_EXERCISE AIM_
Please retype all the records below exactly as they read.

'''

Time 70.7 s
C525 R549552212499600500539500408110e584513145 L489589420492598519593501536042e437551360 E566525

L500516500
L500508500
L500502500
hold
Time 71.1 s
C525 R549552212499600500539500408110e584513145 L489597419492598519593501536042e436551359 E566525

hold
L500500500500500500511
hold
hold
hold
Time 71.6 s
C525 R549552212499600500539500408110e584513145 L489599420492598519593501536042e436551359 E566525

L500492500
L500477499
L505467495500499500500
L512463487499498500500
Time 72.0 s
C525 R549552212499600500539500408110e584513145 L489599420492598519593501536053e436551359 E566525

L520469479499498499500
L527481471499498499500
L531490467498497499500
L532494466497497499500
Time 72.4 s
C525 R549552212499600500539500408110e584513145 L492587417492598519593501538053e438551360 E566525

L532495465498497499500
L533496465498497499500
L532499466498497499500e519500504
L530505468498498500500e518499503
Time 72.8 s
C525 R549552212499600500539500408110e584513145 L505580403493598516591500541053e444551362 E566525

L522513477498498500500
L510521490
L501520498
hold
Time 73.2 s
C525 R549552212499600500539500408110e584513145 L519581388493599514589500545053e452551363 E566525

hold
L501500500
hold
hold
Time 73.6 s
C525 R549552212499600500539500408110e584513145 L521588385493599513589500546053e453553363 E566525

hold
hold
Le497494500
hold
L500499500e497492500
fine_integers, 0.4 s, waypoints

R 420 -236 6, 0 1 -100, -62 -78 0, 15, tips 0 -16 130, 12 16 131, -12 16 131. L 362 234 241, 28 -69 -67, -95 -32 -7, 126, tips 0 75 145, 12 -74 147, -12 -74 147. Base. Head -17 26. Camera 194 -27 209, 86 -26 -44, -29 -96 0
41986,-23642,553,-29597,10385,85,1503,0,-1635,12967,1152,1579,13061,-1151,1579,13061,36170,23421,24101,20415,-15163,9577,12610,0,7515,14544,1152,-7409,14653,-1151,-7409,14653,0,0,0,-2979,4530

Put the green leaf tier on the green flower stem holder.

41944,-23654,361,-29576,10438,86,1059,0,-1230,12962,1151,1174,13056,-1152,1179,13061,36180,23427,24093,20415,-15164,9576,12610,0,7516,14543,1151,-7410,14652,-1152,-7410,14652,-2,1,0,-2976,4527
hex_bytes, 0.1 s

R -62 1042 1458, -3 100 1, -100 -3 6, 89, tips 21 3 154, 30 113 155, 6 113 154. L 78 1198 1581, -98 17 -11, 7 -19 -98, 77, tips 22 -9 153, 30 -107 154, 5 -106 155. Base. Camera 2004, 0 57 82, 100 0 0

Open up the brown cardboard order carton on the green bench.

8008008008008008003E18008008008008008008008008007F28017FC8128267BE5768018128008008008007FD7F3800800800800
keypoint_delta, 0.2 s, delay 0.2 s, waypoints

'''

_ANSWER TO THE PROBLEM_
Time 70.7 s
C525 R549552212499600500539500408110e584513145 L489589420492598519593501536042e437551360 E566525

L500516500
L500508500
L500502500
hold
Time 71.1 s
C525 R549552212499600500539500408110e584513145 L489597419492598519593501536042e436551359 E566525

hold
L500500500500500500511
hold
hold
hold
Time 71.6 s
C525 R549552212499600500539500408110e584513145 L489599420492598519593501536042e436551359 E566525

L500492500
L500477499
L505467495500499500500
L512463487499498500500
Time 72.0 s
C525 R549552212499600500539500408110e584513145 L489599420492598519593501536053e436551359 E566525

L520469479499498499500
L527481471499498499500
L531490467498497499500
L532494466497497499500
Time 72.4 s
C525 R549552212499600500539500408110e584513145 L492587417492598519593501538053e438551360 E566525

L532495465498497499500
L533496465498497499500
L532499466498497499500e519500504
L530505468498498500500e518499503
Time 72.8 s
C525 R549552212499600500539500408110e584513145 L505580403493598516591500541053e444551362 E566525

L522513477498498500500
L510521490
L501520498
hold
Time 73.2 s
C525 R549552212499600500539500408110e584513145 L519581388493599514589500545053e452551363 E566525

hold
L501500500
hold
hold
Time 73.6 s
C525 R549552212499600500539500408110e584513145 L521588385493599513589500546053e453553363 E566525

hold
hold
Le497494500
hold
L500499500e497492500
fine_integers, 0.4 s, waypoints

R 420 -236 6, 0 1 -100, -62 -78 0, 15, tips 0 -16 130, 12 16 131, -12 16 131. L 362 234 241, 28 -69 -67, -95 -32 -7, 126, tips 0 75 145, 12 -74 147, -12 -74 147. Base. Head -17 26. Camera 194 -27 209, 86 -26 -44, -29 -96 0
41986,-23642,553,-29597,10385,85,1503,0,-1635,12967,1152,1579,13061,-1151,1579,13061,36170,23421,24101,20415,-15163,9577,12610,0,7515,14544,1152,-7409,14653,-1151,-7409,14653,0,0,0,-2979,4530

Put the green leaf tier on the green flower stem holder.

41944,-23654,361,-29576,10438,86,1059,0,-1230,12962,1151,1174,13056,-1152,1179,13061,36180,23427,24093,20415,-15164,9576,12610,0,7516,14543,1151,-7410,14652,-1152,-7410,14652,-2,1,0,-2976,4527
hex_bytes, 0.1 s

R -62 1042 1458, -3 100 1, -100 -3 6, 89, tips 21 3 154, 30 113 155, 6 113 154. L 78 1198 1581, -98 17 -11, 7 -19 -98, 77, tips 22 -9 153, 30 -107 154, 5 -106 155. Base. Camera 2004, 0 57 82, 100 0 0

Open up the brown cardboard order carton on the green bench.

8008008008008008003E18008008008008008008008008007F28017FC8128267BE5768018128008008008007FD7F3800800800800
keypoint_delta, 0.2 s, delay 0.2 s, waypoints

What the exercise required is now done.